In Manila there is a place where you can custom order forgeries of nearly any official document you desire. You can get an Oxford diploma, a Canadian driving licence or an American MD and a prescription pad. It’s cheap and fast, although somewhat dangerous and, of course, illegal.

Cover photo: Claro M. Recto Avenue is one of the prin­cipal commercial roads in north central Manila. Here document counterfeiters openly offer to create fake documents of all kinds. Among the most popular are IDs, birth certificates, marriage licences, medical certifications, fake receipts, university diplomas, driving licences and boating licences. (Photo: Renoir Amba)

Her furtive voice is nearly lost in the cacophony of the nearby traffic. ‘Do you want it to say magna or summa cum laude?’ asks the short, stocky woman with the buzz cut. ‘Are you sure this is all you want? We can do anything.’ She gestures at a thin 3 × 2 ft (1 × 0.6 m) wooden placard that has been plastered edge-to-edge with an impressive assortment of official-looking papers. Though diplomas are the stock-in-trade here, transcripts, licences, passports, letters of endorsement, court papers, affidavits, seals, stamps, receipts, cheques, awards, badges, bank documents and identification cards of all sorts are also available on short order, the possibilities limited only by one’s imagination.

The prospects are as astounding as the array of papers. Who could I be? What could I be? For a moment, I consider a liquor permit, a pilot’s licence, or a Reuters press badge, and in an age of biometric scanners and genetic testing, it’s alluring to consider that one might still be able to design (or redesign) a functional identity with a few scraps of parchment and plastic.

In the end I settle on a diploma from Harvard University, a New York state driver’s licence, a Philippine birth certificate and a Pulitzer Prize.

Forged diplomas produced in the streets of Manila, Philippines. The author paid 400 Philippine pesos (€8.60 or US$9.00) for the ‘Hardvard’ diploma, and 300 pesos (€6.45 or US$6.80) for the Pulitzer Prize, plus 150 pesos (€3.25 or US$3.40) for the research fee, since no original was supplied. The documents were shipped to the Netherlands, where they were framed at the local art store for €192 (US$200).

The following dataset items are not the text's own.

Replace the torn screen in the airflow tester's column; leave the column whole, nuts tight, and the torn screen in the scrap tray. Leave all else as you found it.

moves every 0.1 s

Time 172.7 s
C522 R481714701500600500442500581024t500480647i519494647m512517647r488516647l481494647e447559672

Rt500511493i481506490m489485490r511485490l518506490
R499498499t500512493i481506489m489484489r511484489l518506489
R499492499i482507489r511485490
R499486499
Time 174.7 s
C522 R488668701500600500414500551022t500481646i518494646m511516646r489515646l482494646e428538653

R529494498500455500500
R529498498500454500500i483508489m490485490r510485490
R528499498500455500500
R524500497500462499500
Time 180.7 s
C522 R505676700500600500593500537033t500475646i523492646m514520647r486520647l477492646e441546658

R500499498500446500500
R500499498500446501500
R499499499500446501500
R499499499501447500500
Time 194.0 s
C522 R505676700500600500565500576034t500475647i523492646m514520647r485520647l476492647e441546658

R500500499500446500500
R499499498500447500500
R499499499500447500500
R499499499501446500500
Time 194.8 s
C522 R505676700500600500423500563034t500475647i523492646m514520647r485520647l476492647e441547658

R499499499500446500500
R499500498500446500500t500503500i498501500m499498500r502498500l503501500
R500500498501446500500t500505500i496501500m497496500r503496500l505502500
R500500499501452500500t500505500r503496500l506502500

‘Write the name you want printed here,’ she mutters, her words nearly inaudible under the jeepney and pedestrian noise. As we finalise the deal, a small group of bystanders gathers around her like gadflies. She tries to shoo them off while dashing off a brief text on an battered mobile phone. ‘Meet me back here tomorrow, but you can pay me half now,’ she says, before taking the money and disappearing into the crowd.

I am in Manila, the Philippines, in a dubious and sometimes ominous district called Recto where one can order virtually any type of official document to spec. Named after Claro M. Recto, esteemed Philippine statesman and poet, the district commonly referred to as ‘Recto U’ sprang up adjacent to the capital city’s university belt in the 1960s, filling the demand for black-market term papers and fake report cards. The operation, reportedly run by a local syndicate, has expanded to specialise in a whole spectrum of spurious credentials, both local and foreign.

There is nothing false about the grim atmosphere that pervades Recto even at high noon. It’s the kind of place where people wear their backpacks in front and hurry to get wherever they are going as quickly as they can.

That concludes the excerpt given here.